In the arrangement of FIG. 5 it is seen that the ultrasonic wave from the transmitter 18 may reach the inner wall of the expanded pipe 52. It has been found, however, that the ultrasonic wave reflected from the inner wall of the expanded pipe 52 almost completely decays after it enters into the conduit 10 and before it reaches the ultrasonic receiver 22. As a result, the expanded pipe 52 does not adversely affect the measurement of the flow rate.

It is is desired to bend the expanded pipe 52 downstream of the straight portion of the conduit 10 then the bent portion thereof can have the inner wall irregularly corrugated as shown by the reference character A in FIG. 6. The irregularly corrugated walls 56 difusely reflect the ultrasonic wave incident thereupon to prevent the ultrasonic wave reflected from the inner wall of the expanded pipe 52 from directly reaching the ultrasonic receiver 20.

From the foregoing it is seen that the present invention provides a flow meter utilizing the Karman vortex street which prevents a transmitted ultrasonic wave from reflecting from an inner wall of a conduit containing the flow being measured and therefore prevents a standing ultrasonic wave from being formed within the conduit due to the reflection of the ultrasonic wave.

Further the ultrasonic receiver shown in FIG. 2 is advantageous in that the inverted cone-shaped resonator is operable to diffuse and reflect the ultrasonic wave from the transmitter reaching the same but not directly toward the transmitter thereby preventing a standing ultrasonic wave from being formed due to the ultrasonic wave from the transmitter interferring with that reflected from the inverted cone-shaped resonator.

Therefore it is seen that the inverted cone-shaped resonator 36 cooperates with the sound absorbing material 12 to permit a more accurate measurement of the flow rate.

While the present invention has been illustrated and described in conjunction with a few preferred embodiments thereof it is to be understood that numerous changes and modifications may be resorted to without departing from the spirit and scope of the present invention. For example, the conduit may be formed of the sound absorbing material as above described. Also the resonator 36 is not required to be in the form of a hollow inverted-cone and it may be irregularly corrugated or wedge-shaped so as to reflect diffusely the ultrasonic wave falling thereon.
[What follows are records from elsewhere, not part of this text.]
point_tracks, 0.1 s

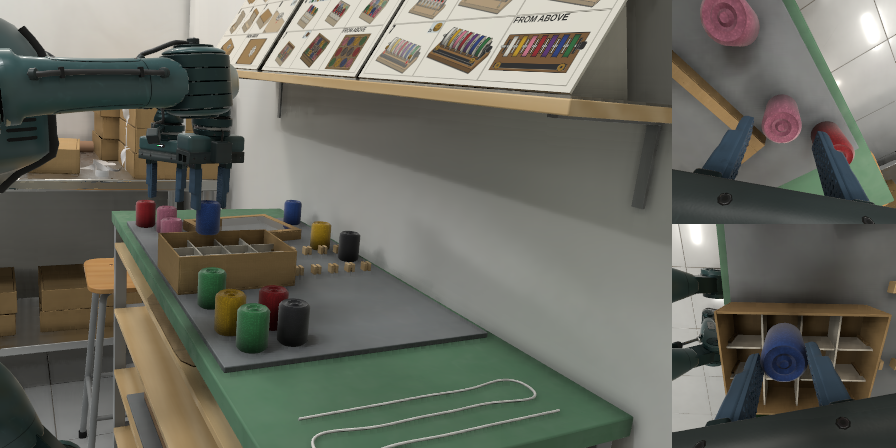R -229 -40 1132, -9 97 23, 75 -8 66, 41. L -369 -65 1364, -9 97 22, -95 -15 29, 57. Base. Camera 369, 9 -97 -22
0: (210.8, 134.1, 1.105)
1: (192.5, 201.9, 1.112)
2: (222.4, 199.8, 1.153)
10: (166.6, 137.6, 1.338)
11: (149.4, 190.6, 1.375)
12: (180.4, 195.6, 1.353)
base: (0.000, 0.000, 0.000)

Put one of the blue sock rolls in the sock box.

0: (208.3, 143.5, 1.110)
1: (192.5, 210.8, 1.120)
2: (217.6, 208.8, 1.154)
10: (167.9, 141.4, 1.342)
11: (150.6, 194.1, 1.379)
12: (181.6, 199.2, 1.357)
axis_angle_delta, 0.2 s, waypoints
Further a net of suitable meshes may be disposed in front of both the ultrasonic transmitter and receiver and the hollow inverted cone-shaped resonator can be omitted.

Claims

1. A flow meter utilizing a Karman vortex street and comprising a conduit with a rectangular cross-sectional profile and divided into at least two parallel conduit portions through which a fluid to be measured flows, said at least two parallel conduit portions being substantially identical in transverse cross-sectional shape to each other, a laminar flow producing means in the upstream end of one of said conduit portions, a vortex generating member disposed in said one conduit portion perpendicularly to the direction of flow of the fluid to generate the Karman vortex street downstream thereof, a vortex detector disposed on said one conduit portion and directing an ultrasonic wave perpendicularly across the Karman vortex street and receiving the ultrasonic wave to detect the number of vortices of the Karman vortex street generated in a unit time, said vortex detecting generating an ultrasonic wave of the type which, unless preventive measures are taken, tends to generate a standing wave at the receiving side of said one conduit portion, and a sound absorbing material only on the inner wall of said one conduit portion at least along the portion where the ultrasonic waves exist for preventing the generation of a standing wave due to reflection of the said ultrasonic waves, whereby the flow rate of said fluid flowing through said plurality of conduit portions can be determined from measuring the flow rate of the portion of said fluid flowing through said one of said conduit portions.